Ana Sayfa / AZALARIN AFETLERİ / ELİN AFETLERİ

ELİN AFETLERİ

 

el1

Eller haram olan işlerde kullanıldığı müddetçe daima sahibine afet getirir. Onun için Peygamber Efendimiz sallallahu aleyhi vesellem bir hadis-i şeriflerinde; “Ellerinizi kötülükten uzak tutun”(Ahmet bin Habel) buyurmuştur.

Hırsızlık

Ellerin bir çok afetleri vardır. Bu afetlerden birisi de: başkalarının mallarını çalmak suretiyle hırsızlık yapmaktır. Hırsızlık hem Allah-u Zülcelal’in yanında hem de insanların yanında çok çirkin bir davranıştır.

Allah-u Zülcelal çalmak suretiyle başkalarının mallarını alanları ikaz ederek şöyle buyurmuştur: “Ey iman edenler! Mallarınızı aranızda haksızlıkla yemeyin” (Nisa; 29) Peygamber Efendimiz sallallahu aleyhi vesellem bir hadis-i şeriflerinde; “Allah, o hırsıza lanet etsin!” (Buhari, Müslim) buyurmuştur.

Hasan Nuri isminde bir zat vardı. Bir gün yıkanmak için göle girdi; o sırada bir hırsız gelerek onun elbiselerini çaldı. Oradan ayrılınca hırsızın sağ eli kurudu.

Hasan Nuri gölden çıkınca elbiselerinin çalındığını gördü. Bir müddet sonra hırsız elbiseleri geri getirince, Hasan Nuri şöyle dua etti; “Ya Rabbi! O benim elbiselerimi geri getirdi. Sen de ona elini geri ver.” Hasan-i Nurinin dua etmesi ile hırsızın eli eski haline döndü.

İnsan, bu hırsızlık afetinden kendisini kurtarmak için, çalışıp kendi el emeği ile kazanmalıdır. Nitekim Peygamber Efendimiz sallallahu aleyhi vesellem bir başka hadis-i şeriflerinde; “Kişinin yediği en hayırlı şey, elinin emeği karşılığında yediği yemektir. ”(Buhari) buyurmuştur.

Şayet başkalarının malını çalıyorsa, bu halinden hemen tevbe ederek, helal yollardan geçimini sağlamak için gayret etmelidir; Eğer insan helal olan yollardan geçimini sağlamaya çalışırsa, Allah-u Zülcelal kulunun rızkına kefildir, muhakkak helal yollardan o kişiye rızkını nasib edecektir. Yeter ki insan doğru olmak istesin.
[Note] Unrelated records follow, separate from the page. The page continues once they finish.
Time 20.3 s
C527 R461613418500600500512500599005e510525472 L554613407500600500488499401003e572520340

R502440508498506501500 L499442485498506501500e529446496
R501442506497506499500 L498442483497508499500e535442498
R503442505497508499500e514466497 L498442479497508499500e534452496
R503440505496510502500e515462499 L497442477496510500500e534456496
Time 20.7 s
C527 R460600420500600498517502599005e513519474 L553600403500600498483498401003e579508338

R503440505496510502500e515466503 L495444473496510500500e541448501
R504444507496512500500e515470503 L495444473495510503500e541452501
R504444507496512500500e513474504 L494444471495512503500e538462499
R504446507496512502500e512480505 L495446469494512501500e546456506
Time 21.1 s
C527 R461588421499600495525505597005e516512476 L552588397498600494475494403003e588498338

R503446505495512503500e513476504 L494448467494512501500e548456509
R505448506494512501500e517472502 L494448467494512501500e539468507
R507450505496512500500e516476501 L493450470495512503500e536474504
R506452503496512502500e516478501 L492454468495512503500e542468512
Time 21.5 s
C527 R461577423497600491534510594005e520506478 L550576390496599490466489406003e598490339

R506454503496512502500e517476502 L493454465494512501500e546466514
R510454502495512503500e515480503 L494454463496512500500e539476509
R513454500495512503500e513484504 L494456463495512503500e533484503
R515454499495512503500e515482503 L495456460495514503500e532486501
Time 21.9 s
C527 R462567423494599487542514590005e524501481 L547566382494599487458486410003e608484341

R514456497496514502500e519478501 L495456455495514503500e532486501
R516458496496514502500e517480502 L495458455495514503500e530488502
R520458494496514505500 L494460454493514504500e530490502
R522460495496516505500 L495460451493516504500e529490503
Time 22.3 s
Rivayet edilmiştir ki; Fudayl bin İyaz rahmetullahi aleyhinin evine hırsız girmişti. Fakat evde çalacak bir şey bulamadı. Çünkü bir leğen, bir abdest ibriği ve bir yataktan başka bir şey yoktu, 0 sırada Fudayl bin İyaz namaz kılıyordu. Hırsıza dönerek; “Madem çalacak bir şey bulamadın, ibrikteki suyla abdest al, namaz kıl da hiç olmazsa eli boş gitme.” dedi.
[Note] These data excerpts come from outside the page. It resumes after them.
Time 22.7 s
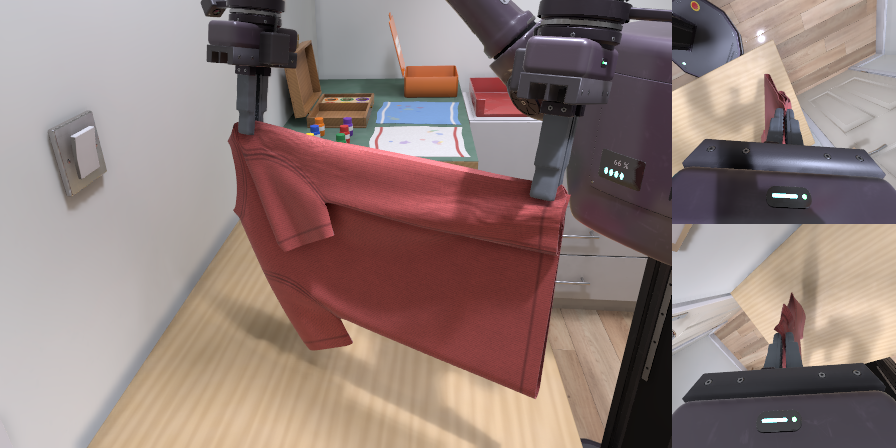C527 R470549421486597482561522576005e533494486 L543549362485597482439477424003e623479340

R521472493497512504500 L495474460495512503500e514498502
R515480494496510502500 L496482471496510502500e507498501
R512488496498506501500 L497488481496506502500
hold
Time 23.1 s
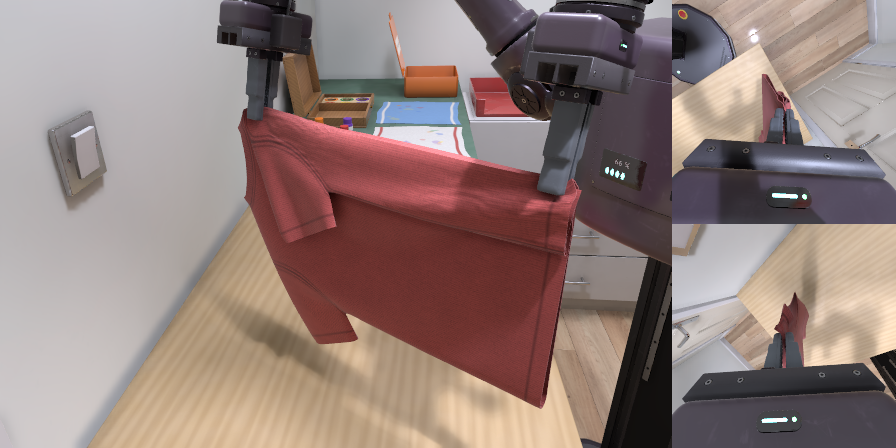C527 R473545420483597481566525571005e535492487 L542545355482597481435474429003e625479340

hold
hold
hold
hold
Hırsız, abdest aldı, beraber namaz kıldılar. Sabah namazının vakti girince beraberce camiye gittiler.

– Bu kimdir? Diye sordular. Fudayl;

– Bizim eve hırsızlığa girmişti, ama çalacak bir şey bulamadı, ben de namaza getirdim, dedi. O zaman cemaat;

– Adam, Fuayl’ın evine hırsızlığa girmiş ama Fudayl onu çalmış, dediler.

Dokunmak

Elin diğer bir afeti de zinadır. Peygamber Efendimiz sallallahu aleyhi vesellem bir hadis-i şeriflerinde; (Eller de zina eder. Onların zinası tutmaktır. ” (Müslim) buyurmuştur.

İnsanın, kendisine nikahı helal olmayan kimselere dokunması, tutması iyi değildir. Çünkü bu tutma şehvete sebep olur, o da neuzubillah inaanı zinaya düşürebilir. Onun için bu gibi ortamlardan mümkün mertebe uzak durmak lazımdır.
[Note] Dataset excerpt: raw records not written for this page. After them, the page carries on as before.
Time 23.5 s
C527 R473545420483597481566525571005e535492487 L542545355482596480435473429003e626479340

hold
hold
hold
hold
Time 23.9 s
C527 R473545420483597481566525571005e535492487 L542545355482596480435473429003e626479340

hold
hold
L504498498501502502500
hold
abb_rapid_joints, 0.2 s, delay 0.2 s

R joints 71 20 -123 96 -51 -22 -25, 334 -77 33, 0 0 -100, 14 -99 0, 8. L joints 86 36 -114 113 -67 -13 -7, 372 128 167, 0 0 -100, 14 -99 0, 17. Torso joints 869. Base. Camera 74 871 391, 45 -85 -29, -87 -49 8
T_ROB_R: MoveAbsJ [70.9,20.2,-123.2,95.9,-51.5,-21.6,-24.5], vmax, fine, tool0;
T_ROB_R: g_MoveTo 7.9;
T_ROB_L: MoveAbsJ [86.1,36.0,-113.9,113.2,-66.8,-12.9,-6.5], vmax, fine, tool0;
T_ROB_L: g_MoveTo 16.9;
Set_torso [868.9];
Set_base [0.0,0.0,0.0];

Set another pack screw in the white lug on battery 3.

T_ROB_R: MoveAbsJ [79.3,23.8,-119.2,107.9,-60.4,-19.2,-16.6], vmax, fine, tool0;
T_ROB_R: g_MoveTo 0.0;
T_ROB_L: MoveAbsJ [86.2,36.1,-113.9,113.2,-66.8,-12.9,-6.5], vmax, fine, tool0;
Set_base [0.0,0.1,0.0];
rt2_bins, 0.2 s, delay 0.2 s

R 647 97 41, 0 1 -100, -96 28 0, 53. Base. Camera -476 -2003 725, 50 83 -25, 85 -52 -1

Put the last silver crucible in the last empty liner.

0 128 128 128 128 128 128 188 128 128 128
Rivayet edilmiştir ki; Buhara şehrinde suculuk yapan bir adam vardı. Otuz yıl boyunca bir kuyumcunun evine su taşıdı. Bu kuyumcunun oldukça güzel ve iyi bir hanımı vardı.

Yine bir gün sucu, kuyumcunun evine geldiğinde, şehvetine yenilip o kadının eline dokundu. Akşam kuyumcu eve gelince, Hanımı ona dedi ki;

-Bu gün Allah-u Zülcelal’in hoşuna gitmeyecek bir iş yaptın mı? Adam;

– Hayır, bir şey yapmadım, dedi. Hanımı ısrar edince, şöyle dedi;

-Bugün dükkana bir kadın geldi. Bir bilezik almak istedi. Ben de bileziği kadının koluna taktım. Teninin beyazlığı hoşuma gitti ve kolunu sıktım. O zaman kadın dedi ki;

-Sucunun bu günkü hainliğinin hikmeti işte budur. Kocası dedi ki;

– Ben tevbe ettim. Beni bağışla. Ertesi gün, sucu gelip kadına dedi ki;

– Ne olur beni bağışla. Çünkü şeytan beni yoldan çıkardı. Kadın sucuya dedi ki;

– İşine devam et. Hata sadece dükkandaki kocamdan kaynaklandı. Çünkü o, yabancı kadına dokunmak suretiyle, Allah-u Zülcelal ile arasını bozduğu için, Allah-u Zülcelal de onun hanımına yabancı bir erkeğin dokunmasını nasib ederek, onunla arasını bozmuştur.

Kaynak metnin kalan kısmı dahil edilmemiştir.